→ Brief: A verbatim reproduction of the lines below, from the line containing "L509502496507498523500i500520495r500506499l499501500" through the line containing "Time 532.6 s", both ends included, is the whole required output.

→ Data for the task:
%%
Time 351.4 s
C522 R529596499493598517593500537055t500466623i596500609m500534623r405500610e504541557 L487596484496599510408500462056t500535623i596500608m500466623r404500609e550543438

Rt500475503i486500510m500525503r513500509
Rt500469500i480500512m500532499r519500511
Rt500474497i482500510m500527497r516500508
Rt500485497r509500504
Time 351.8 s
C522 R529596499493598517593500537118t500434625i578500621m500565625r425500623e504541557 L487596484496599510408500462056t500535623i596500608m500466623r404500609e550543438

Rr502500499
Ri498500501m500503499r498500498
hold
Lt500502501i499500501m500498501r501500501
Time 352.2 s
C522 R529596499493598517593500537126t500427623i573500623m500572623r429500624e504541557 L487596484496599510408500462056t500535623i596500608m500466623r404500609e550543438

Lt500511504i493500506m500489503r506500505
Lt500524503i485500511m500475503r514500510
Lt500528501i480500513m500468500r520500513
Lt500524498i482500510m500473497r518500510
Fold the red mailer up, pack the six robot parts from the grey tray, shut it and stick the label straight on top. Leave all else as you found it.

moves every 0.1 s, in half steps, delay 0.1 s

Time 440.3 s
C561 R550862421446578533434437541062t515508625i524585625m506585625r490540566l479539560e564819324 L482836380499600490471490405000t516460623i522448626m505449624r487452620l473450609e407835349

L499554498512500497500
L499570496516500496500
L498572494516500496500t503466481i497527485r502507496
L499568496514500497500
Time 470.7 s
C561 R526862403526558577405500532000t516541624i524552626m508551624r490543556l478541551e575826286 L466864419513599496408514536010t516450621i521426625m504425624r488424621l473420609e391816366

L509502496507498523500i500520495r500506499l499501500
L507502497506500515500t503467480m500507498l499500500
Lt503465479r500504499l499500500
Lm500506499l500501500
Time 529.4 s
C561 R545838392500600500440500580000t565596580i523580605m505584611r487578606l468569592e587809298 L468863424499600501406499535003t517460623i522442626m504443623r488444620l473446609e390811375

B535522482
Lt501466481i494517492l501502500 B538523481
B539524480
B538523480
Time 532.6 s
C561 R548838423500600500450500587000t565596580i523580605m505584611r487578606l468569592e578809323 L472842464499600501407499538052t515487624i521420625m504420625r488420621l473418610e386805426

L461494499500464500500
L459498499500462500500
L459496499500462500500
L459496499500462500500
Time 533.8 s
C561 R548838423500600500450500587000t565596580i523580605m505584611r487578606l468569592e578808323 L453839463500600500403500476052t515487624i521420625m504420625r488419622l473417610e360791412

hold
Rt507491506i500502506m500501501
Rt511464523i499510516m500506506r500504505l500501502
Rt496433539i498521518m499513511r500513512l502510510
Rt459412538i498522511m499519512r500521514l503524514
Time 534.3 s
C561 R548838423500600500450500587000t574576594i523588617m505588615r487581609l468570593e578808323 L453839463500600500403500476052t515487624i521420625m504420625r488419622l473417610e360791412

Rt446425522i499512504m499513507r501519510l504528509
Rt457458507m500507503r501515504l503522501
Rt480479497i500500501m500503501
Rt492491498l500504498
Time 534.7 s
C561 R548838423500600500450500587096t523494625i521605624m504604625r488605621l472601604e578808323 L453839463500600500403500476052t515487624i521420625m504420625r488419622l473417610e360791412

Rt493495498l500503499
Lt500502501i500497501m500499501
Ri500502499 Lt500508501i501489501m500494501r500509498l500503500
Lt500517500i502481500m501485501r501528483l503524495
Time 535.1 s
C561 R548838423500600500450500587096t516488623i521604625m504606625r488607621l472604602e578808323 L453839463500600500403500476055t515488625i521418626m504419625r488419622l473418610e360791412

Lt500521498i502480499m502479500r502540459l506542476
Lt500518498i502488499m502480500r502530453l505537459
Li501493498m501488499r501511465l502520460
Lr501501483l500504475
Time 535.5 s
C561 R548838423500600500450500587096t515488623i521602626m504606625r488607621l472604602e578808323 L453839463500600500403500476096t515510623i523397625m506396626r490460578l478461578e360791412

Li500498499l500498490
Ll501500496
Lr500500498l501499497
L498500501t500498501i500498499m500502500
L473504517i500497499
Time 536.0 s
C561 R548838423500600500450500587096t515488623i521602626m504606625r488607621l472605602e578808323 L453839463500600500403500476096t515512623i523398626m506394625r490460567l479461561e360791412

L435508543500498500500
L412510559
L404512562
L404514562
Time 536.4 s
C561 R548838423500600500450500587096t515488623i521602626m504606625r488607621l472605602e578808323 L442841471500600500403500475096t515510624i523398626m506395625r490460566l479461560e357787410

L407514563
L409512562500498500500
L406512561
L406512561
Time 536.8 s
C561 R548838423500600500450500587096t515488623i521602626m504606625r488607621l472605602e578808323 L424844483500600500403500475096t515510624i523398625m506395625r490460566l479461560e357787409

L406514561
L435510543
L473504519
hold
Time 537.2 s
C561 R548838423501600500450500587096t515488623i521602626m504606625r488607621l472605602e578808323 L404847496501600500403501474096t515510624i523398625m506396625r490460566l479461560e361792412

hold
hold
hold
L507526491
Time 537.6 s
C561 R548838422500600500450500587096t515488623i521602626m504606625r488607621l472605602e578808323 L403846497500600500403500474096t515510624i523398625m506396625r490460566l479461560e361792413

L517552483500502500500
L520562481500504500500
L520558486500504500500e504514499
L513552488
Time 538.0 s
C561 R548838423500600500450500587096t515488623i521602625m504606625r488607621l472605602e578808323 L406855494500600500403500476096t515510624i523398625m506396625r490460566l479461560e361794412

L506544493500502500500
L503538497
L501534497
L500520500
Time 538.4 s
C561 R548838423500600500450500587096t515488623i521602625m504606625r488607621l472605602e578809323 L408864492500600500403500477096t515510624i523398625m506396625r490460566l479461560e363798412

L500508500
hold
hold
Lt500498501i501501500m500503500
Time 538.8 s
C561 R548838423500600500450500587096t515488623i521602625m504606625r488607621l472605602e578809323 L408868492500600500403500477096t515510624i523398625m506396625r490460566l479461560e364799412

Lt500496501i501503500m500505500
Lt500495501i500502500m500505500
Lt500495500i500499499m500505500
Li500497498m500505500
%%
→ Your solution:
L509502496507498523500i500520495r500506499l499501500
L507502497506500515500t503467480m500507498l499500500
Lt503465479r500504499l499500500
Lm500506499l500501500
Time 529.4 s
C561 R545838392500600500440500580000t565596580i523580605m505584611r487578606l468569592e587809298 L468863424499600501406499535003t517460623i522442626m504443623r488444620l473446609e390811375

B535522482
Lt501466481i494517492l501502500 B538523481
B539524480
B538523480
Time 532.6 s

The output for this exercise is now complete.